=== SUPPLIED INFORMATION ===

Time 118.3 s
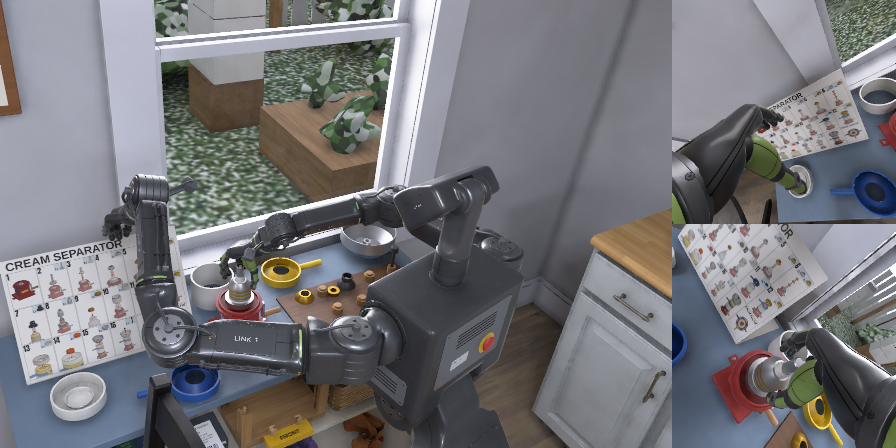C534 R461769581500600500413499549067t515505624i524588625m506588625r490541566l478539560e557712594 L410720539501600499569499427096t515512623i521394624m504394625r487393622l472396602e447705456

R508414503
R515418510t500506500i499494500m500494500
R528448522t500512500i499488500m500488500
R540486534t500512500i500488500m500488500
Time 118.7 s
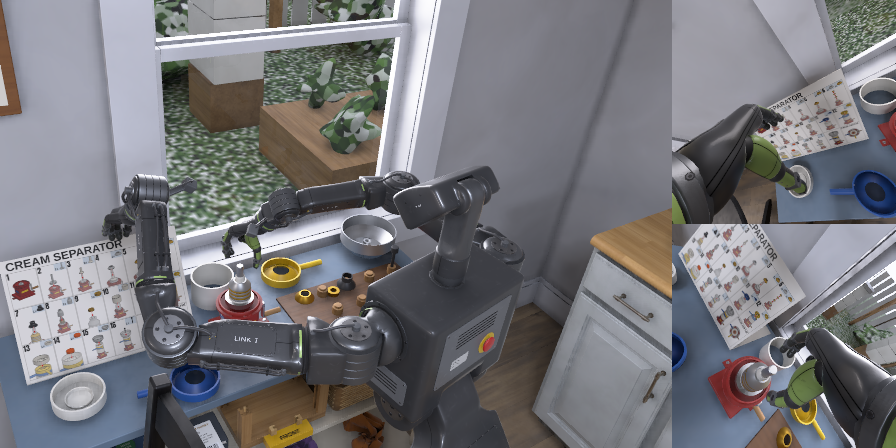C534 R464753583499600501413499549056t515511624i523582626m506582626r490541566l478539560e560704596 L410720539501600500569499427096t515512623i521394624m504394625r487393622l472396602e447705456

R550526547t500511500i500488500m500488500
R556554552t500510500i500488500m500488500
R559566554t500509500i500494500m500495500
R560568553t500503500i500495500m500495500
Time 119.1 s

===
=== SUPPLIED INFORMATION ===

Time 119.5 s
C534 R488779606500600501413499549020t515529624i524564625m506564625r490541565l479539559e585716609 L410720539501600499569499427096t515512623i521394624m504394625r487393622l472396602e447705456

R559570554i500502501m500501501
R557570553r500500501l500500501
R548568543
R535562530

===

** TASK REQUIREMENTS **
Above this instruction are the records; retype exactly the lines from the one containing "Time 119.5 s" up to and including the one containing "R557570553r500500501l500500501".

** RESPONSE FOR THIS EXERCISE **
Time 119.5 s
C534 R488779606500600501413499549020t515529624i524564625m506564625r490541565l479539559e585716609 L410720539501600499569499427096t515512623i521394624m504394625r487393622l472396602e447705456

R559570554i500502501m500501501
R557570553r500500501l500500501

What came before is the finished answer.